Regarding T: he has a tremendous amount of patience too.  As with all of us, he has his impatient moments!  But I think about what it must be like to want to communicate something, or need something - and not be able to say it - how incredibly frustrating that must be.  It also must feel odd to have people talk about you right in front of you; making decisions for you, discussing what you can't do, or every minor infraction that occurred at school, etc.  How much patience must he have - to live in a world not built for him?  

So we are patient with each other - as best as we can be.

Friday, April 11, 2014

Autism Understanding and Acceptance 2014 Day 13: My visit (if religious talk offends you, skip this one)

I debated long and hard about whether to post this one or not.  I am not one who easily talks openly about matters of faith.  It is a deeply personal subject for me and I get very uncomfortable sharing something that I feel is private.  I have been a member of the Christian faith for my entire life and attend church weekly.  It is a vital part of my life, whether I speak of it or not.  But sharing openly about my faith: that's a tough one.

That being said, if am I continue with the theme of what has been helpful, this moment was a pivotal one.

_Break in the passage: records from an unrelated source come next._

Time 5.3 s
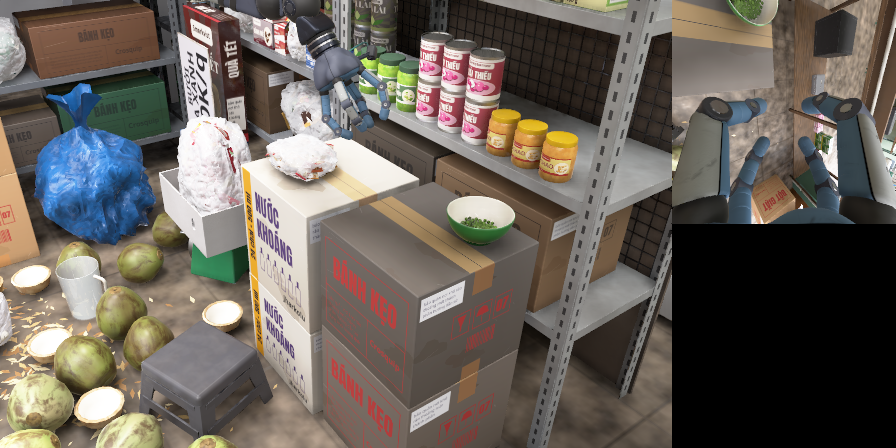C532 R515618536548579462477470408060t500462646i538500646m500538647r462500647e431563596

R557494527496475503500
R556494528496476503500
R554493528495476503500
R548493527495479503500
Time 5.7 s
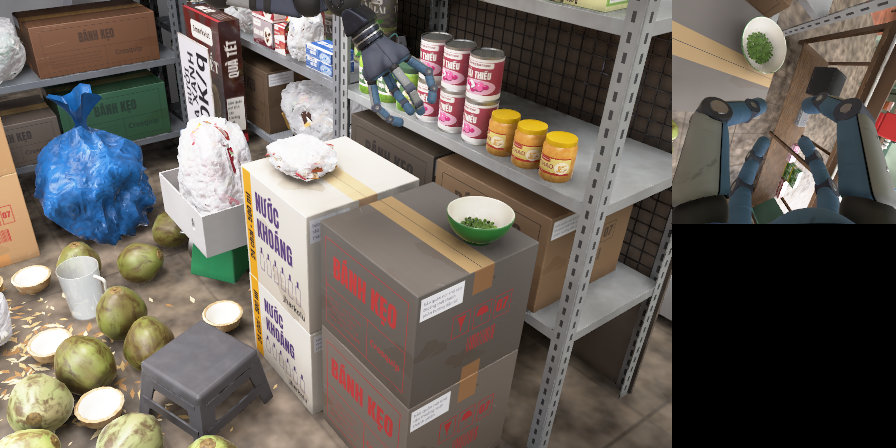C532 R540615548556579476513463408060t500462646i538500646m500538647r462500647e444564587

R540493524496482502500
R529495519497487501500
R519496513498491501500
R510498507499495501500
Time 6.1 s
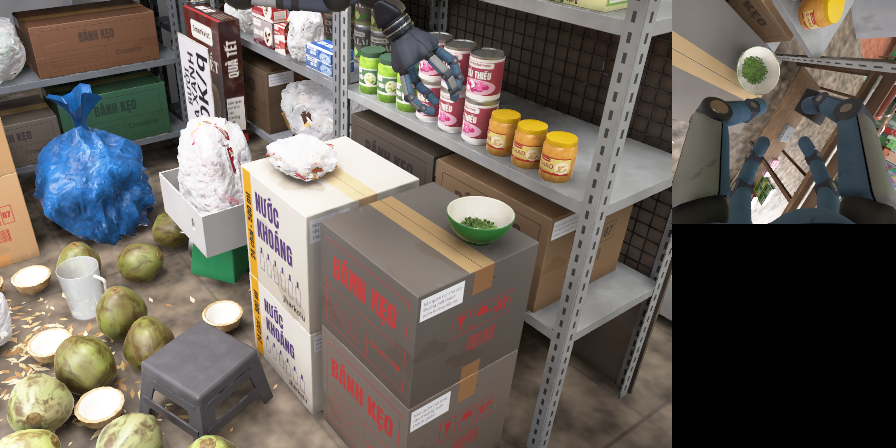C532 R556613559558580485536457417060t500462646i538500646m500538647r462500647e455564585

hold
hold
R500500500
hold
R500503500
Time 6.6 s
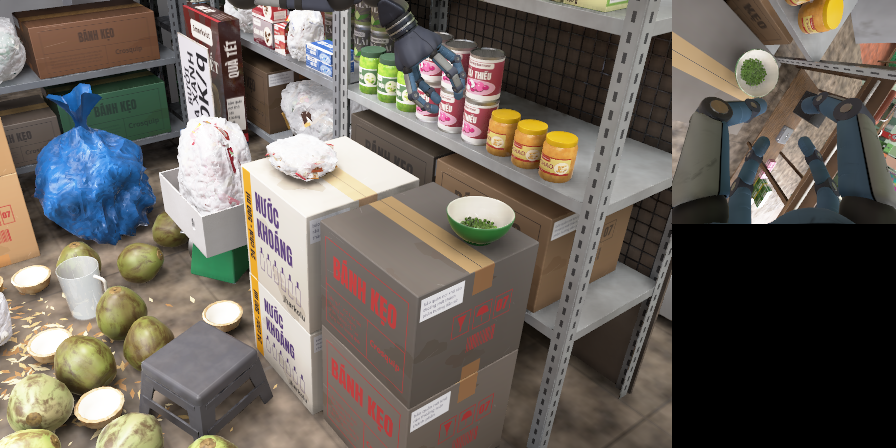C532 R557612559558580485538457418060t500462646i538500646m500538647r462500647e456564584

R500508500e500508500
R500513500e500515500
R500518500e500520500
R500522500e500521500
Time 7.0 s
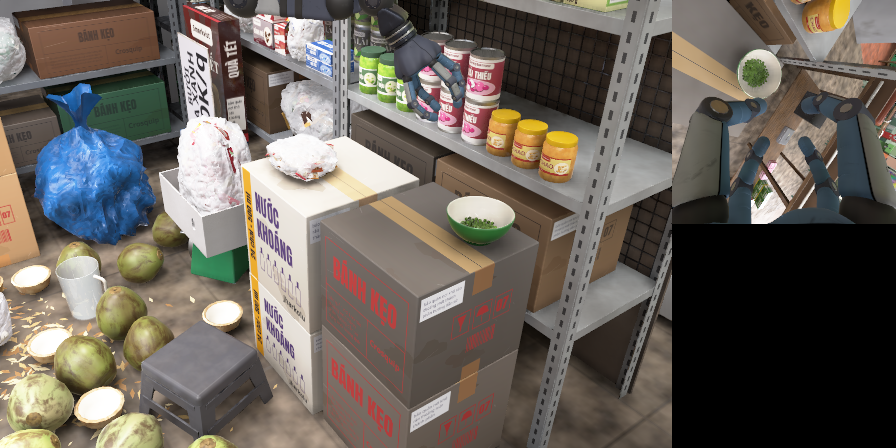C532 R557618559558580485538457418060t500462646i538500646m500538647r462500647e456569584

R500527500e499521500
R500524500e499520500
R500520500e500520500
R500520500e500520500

I mentioned in my previous post that I had a profound moment when I was near a nervous break during those early years.  I haven't shared this too often because it was a deeply personal moment, and it happened immediately after a moment I'm not terribly proud of.  But that's what makes it so profound, and I'm not making this up.

At this point in time, I was frantic to get T to check off more items on those developmental milestones lists.  We had five therapy appointments a week with three different therapists coming to our home, all working with him to make progress where he was delayed.  I was determined that if I worked with him hard enough during the off hours, put in the time and did it right, I could make the delays go away and everything would be fine.  For crying out loud, I was a full time stay at home mom at that point - if anyone could do it, I could.  But T was not on the same page.  I will never, ever forget the endless hours at our kitchen table, just T & me, trying to engage him, get him to do anything.  Nothing.  He'd just stare blankly off into the distance.  When I'd try to help him hold a crayon or do anything with his hands, they just went limp.  I couldn't reach him.  So there I was, frantic, and there he was, just placidly sitting at the table, NOT reachable.

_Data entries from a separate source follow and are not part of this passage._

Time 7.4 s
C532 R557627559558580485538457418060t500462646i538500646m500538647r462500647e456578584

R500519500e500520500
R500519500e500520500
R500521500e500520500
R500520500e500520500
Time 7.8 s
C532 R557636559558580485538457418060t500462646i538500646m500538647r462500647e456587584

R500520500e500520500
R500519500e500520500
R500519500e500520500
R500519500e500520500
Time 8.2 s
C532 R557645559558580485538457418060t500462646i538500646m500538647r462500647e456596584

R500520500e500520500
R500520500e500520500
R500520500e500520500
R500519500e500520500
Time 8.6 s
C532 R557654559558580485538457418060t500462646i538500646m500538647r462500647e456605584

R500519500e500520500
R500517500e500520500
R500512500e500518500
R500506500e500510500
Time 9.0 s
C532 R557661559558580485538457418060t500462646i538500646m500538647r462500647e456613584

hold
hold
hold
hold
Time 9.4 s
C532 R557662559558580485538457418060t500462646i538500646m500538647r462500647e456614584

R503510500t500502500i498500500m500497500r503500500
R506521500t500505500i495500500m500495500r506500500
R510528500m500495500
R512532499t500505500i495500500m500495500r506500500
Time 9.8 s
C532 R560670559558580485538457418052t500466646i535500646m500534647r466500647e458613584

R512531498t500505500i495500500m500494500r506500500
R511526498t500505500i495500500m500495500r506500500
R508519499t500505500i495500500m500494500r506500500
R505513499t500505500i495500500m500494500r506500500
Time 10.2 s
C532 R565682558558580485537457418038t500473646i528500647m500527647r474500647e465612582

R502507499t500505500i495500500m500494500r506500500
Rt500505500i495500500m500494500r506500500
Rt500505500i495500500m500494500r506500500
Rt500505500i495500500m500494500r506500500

After weeks and months of this, I hit the boiling point.  I stood up, slammed my chair back from the kitchen table and in doing so, accidentally hit the spindled chair rail behind us.  I was yelling at the world, frustrated and frightened beyond where I had ever been.  Spindles went everywhere and T was frightened and started to cry.  Then, sitting across the kitchen table from me, was Jesus.

I know, I know - I probably just lost some of you.  Believe me,  I don't fall into the category of Christian that feels they have a deep, personal & intimate relationship with Jesus.  (That's a little too cozy & casual a thought for me personally.)  But I'm telling you: He was there.  The calm, simple and clear message from him was: Suzanne, stop.  And I could sense Him smiling but shaking his head at me.  Sympathetic, present, loving.  And then He was gone.

A bit shaken but much calmer, I put the spindles back (nothing had been broken, luckily).  T calmed down, and so did I.  I apologized to T for frightening him, and moved forward, knowing I was not alone in this journey ahead of us.

Knowing I am not alone in this journey has been vital as we have passed through challenging times.